Primal Scream
More Light
Ignition/Indigo
Starkes Comeback von Bobby Gillespie – feat. Robert Plant
Hobby-Historiker behaupten ja, Goethes berühmte letzte Worte, nach denen Primal Scream ihr zehntes Album getauft haben, wären in Wirklichkeit nicht „Mehr Licht!“, sondern „Mehr nicht?“ gewesen. Mit einem „Mehr nicht?“ jedoch wird niemand das Comeback des Scream-Teams aburteilen. Was für eine eindrucksvolle musikalische Hetzjagd, auf die uns Bobby Gillespie und Andrew Ginnes, übrig gebliebenes Bodenpersonal des Creation-Labels (Gillespie begann als Drummer bei The Jesus & Mary Chain, Ginnes als The Revolving Paint Dream) scheuchen!
Die Erfinder-Plakette winkt dabei nicht zwingend als Preis, der bandeigene Fleischwolf aber erweist sich mehr als patentwürdig: Das, was Gillespie selbst „Ecstatic Utopian Rock’n’Roll“ nennt, setzt sich zusammen aus New und No Wave, Krautrock, Death Disco, Vaudeville, Slacker Blues – ist mehr PiL als Sex Pistols, aber wiederum auch mehr Jah Wobble solo als PiL. Im Sumpf wird mal sanft, mal unsanft gegroovt, dazu gesellen sich symphonische Ausreißer – über alles legt Produzent David Holmes seine heilenden Hände.
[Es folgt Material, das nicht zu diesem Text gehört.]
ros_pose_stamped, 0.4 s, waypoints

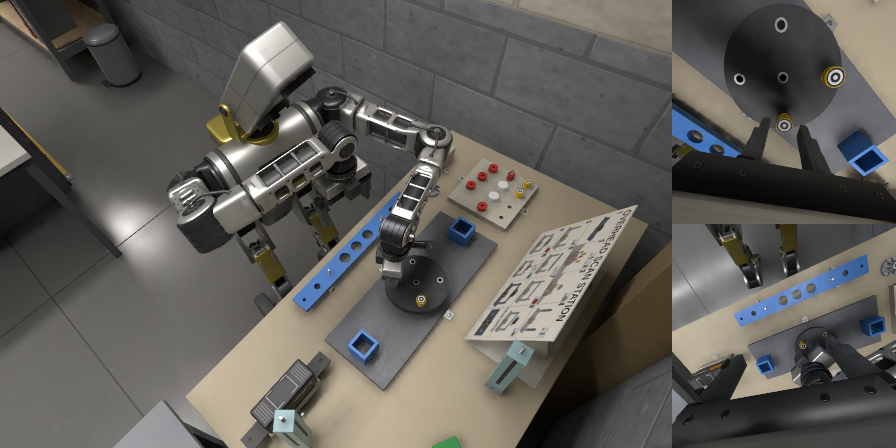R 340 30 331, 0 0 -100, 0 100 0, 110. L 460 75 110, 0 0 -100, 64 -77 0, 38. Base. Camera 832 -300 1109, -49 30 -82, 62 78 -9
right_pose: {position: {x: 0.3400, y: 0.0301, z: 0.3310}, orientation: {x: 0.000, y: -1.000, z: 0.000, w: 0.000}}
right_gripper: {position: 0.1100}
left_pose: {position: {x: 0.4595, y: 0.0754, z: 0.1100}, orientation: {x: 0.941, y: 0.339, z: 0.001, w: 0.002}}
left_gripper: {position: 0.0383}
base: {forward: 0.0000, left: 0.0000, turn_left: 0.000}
Das dissonante Saxofon-Thema von „2013“, das Kernstück über den Tiefschlaf der Jugendkultur, greift die Kühle und Coolness früher Roxy-Music-Songs und der Psychedelic Furs (deren Revival für dieses Jahr hiermit vorausgesagt sei; siehe auch Westbam) der „Forever Now“-Phase auf, „Hit Void“ lässt die Traumsequenz eines Zusammentreffens von Doves und The Jesus & Mary Chain Wirklichkeit werden. Und dann noch diese Krönung: Dass sich 27 Jahre später Robert Plant als ihr Fan outen und sie mit Backing Vocals im Studio unterstützen würde, hätten sich Primal Scream bestimmt nicht träumen lassen, als sie in den 80er-Jahren mit Jingle-Jangle-Sound starteten, bevor sie zwischenzeitlich tatsächlich die Byrds wurden. Weitere Gäste zum Bestaunen: die No-Wave-Ikonen James Chance und Mark Stewart. Mehr … geht … nicht!
Mit dem Gospelrock von „It’s Alright, It’s OK“, der an Band-Klassiker wie „Come Together“ anknüpft, schließt sich der Kreis. Nie waren Primal Scream seit „Screamadelica“ so wertvoll wie heute. Während aber der Meilenstein von 1991 die Platte zum Rave-Wochenende repräsentierte, besteht „More Light“ auch im tagtäglichen Überlebenskampf. So klingt er, der Rock’n’Roll im Jahre 2013, gespielt von der ältesten jungen Band der Welt.